20 Temmuz 2009 Pazartesi

doğanın doğası


Okan' la muhteşem bir yere gittik geçen pazar. Dağların arasından bir derenin kaynağına yakınca bir bölgesine, ( popomuzun üzerinde neredeyse kayarak !) ulaştık. Dev çınar ağaçlarının koyu gölgesinde aradan sızan ışık huzmeleriyle aydınlanarak akan buz gibi suyla karşılaşınca dilimiz tutuldu . Su nefisti.. anlatmak yetmez, suyla aramızda hiçbirşey kalmamışken doğanın bir parçası olduğumuzu yeniden duymak özlediğimiz bi şeydi.. Kilime uzanıp ellerimiz başımızın altında sonsuz sayıda yağrağın üstüste gelip ayrılışını izlemeye daldık. Yanımıza kitaplarımızı da almıştık ama güzelliği kaçırmaya gerek yoktu..Orda herşey bambaşka akıyor zaman bile ..

Sonra şehre döndük biraz yiyecek içecek alıp eve gidecektik . Vosvosun anahtarını içeride unuttuğumu anlayınca ... elimizde yiyecekler , arabanın içinde anahtarlar (evinkiler de ), telefonlar.. kalakaldık !
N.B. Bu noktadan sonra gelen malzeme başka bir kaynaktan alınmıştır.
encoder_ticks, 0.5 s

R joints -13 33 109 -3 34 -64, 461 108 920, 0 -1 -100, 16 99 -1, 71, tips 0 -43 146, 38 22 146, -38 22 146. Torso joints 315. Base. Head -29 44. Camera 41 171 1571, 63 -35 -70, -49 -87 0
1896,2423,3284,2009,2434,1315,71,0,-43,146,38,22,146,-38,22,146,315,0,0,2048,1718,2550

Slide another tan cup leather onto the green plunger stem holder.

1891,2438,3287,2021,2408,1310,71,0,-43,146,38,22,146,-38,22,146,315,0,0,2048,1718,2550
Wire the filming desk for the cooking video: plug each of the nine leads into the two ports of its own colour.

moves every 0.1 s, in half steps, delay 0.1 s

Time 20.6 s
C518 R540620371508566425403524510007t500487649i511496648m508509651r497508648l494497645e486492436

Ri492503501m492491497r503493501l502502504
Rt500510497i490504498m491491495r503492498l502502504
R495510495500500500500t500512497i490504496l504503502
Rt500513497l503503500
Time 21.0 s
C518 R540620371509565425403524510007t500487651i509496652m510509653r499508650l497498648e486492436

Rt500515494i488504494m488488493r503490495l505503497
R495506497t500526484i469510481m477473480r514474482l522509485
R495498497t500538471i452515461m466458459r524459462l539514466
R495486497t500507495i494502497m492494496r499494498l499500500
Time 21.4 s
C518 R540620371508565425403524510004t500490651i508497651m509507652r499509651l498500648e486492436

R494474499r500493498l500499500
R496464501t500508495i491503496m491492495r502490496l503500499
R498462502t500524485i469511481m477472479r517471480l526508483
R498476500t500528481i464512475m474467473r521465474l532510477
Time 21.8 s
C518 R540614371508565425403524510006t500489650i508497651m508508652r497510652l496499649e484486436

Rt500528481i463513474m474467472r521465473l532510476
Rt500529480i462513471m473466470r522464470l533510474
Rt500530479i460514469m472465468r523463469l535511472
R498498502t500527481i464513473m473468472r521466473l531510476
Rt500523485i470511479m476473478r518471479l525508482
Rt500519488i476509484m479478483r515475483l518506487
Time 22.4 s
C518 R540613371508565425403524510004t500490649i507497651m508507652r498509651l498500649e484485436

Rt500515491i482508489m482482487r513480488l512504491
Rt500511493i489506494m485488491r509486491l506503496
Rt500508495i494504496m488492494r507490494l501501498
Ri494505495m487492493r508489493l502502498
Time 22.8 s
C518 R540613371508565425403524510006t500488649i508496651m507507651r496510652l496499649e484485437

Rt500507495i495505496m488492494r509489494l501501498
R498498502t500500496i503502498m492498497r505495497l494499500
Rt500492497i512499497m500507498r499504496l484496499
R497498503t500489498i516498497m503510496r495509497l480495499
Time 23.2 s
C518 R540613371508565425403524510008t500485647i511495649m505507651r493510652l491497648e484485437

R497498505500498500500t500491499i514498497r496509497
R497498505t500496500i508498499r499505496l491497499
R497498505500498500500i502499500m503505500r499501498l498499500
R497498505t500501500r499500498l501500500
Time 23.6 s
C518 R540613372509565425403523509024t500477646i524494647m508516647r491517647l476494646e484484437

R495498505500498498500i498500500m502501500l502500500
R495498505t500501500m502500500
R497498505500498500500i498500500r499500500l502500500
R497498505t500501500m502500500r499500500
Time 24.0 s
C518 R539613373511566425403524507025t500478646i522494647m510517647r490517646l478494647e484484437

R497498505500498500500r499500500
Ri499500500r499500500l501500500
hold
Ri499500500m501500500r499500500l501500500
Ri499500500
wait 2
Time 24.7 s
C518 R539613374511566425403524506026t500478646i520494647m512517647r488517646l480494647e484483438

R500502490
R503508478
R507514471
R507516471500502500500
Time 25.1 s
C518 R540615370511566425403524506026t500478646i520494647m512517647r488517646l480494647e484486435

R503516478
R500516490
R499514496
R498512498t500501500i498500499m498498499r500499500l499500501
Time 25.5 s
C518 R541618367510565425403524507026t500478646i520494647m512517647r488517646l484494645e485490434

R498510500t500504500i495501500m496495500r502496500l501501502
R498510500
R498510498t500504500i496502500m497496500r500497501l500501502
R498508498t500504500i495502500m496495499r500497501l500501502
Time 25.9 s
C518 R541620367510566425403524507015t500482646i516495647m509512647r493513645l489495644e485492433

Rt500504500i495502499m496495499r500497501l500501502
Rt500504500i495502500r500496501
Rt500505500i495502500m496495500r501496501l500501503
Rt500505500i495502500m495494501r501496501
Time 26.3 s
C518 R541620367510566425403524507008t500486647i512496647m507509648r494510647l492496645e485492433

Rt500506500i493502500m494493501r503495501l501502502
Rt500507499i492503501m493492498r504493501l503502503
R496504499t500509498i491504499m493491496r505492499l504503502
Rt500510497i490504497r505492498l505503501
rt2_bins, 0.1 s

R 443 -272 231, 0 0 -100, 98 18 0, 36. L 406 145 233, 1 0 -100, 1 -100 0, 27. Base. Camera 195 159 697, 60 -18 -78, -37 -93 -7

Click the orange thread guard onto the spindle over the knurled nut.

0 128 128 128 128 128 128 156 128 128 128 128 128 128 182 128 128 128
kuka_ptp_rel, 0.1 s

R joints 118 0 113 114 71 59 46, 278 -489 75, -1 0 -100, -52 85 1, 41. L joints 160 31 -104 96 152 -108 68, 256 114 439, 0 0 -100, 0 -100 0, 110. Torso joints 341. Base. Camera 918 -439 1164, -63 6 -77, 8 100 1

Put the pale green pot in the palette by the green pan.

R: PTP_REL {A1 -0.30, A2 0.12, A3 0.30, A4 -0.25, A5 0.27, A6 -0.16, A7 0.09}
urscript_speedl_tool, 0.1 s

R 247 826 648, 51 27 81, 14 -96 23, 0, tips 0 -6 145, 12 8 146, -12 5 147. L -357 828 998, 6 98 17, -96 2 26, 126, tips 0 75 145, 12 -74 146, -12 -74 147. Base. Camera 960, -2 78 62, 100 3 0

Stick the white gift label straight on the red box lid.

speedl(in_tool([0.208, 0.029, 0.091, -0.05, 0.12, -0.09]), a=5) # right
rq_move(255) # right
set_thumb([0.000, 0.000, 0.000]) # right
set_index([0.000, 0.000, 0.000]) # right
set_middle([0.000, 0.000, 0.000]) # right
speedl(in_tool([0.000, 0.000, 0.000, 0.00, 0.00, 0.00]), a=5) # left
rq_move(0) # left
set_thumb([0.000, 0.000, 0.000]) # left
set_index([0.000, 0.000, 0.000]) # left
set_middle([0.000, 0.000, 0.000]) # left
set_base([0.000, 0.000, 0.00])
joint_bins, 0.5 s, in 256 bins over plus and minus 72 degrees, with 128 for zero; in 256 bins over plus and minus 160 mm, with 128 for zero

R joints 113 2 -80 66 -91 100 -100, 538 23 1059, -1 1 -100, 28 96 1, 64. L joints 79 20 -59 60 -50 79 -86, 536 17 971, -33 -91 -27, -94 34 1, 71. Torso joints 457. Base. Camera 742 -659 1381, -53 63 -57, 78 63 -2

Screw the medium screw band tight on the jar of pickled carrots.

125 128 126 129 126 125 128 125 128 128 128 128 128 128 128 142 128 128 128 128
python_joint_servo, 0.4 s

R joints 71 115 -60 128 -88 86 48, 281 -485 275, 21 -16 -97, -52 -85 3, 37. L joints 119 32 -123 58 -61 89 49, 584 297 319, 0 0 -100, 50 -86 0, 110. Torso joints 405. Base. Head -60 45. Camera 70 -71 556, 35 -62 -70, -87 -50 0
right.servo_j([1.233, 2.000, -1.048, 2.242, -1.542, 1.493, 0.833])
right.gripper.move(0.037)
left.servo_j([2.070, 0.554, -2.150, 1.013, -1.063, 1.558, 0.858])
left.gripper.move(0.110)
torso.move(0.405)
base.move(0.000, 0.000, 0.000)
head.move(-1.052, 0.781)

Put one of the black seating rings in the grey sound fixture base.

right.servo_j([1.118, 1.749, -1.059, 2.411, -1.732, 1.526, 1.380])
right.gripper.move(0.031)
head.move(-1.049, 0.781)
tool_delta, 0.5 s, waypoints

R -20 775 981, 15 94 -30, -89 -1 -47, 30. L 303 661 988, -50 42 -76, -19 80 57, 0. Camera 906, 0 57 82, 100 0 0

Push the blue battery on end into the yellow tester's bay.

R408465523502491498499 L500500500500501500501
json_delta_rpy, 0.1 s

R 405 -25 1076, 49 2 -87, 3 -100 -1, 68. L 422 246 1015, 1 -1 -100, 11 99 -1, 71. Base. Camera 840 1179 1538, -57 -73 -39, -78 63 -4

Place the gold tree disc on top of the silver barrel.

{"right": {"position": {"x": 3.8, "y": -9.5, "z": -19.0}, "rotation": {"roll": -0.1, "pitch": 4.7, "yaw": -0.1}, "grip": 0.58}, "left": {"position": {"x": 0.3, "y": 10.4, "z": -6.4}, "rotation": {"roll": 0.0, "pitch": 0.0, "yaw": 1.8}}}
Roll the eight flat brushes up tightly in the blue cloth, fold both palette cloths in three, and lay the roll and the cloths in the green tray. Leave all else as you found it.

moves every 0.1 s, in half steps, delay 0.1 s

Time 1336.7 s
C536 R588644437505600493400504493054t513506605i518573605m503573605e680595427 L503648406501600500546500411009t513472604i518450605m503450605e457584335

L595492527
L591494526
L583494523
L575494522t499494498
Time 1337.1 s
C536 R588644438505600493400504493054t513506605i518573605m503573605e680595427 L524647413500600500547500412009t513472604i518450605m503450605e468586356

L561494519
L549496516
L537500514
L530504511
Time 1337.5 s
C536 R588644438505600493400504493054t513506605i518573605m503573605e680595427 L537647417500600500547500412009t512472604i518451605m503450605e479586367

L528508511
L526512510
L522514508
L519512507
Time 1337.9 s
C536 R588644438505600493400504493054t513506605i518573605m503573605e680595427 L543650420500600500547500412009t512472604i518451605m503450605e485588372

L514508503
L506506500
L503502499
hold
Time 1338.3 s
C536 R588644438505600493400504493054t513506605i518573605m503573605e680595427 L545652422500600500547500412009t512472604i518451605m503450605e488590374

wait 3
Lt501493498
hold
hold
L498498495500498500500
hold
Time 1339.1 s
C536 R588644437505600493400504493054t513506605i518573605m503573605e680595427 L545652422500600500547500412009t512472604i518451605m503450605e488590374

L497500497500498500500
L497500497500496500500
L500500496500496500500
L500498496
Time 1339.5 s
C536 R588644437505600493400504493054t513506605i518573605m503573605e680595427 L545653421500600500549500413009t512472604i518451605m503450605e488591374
Köy ekmeği de içerde biz ona o bize bakıyordu .. Camları yumruklamaya başladı onu çıkarmamız içim bağırıyordu ..Sakinleştirmeye çalıştık, ne dediysek olmadı. Peynir torbada çırpınmaya başladığı için koşarak eve gittik uyuyan kapıcıyı yerinden kaldırıp evimizin kapısını açtırdık .. Kardeşim gelince arabanı anahtarını alıp ekmeği kurtarmağa gittik.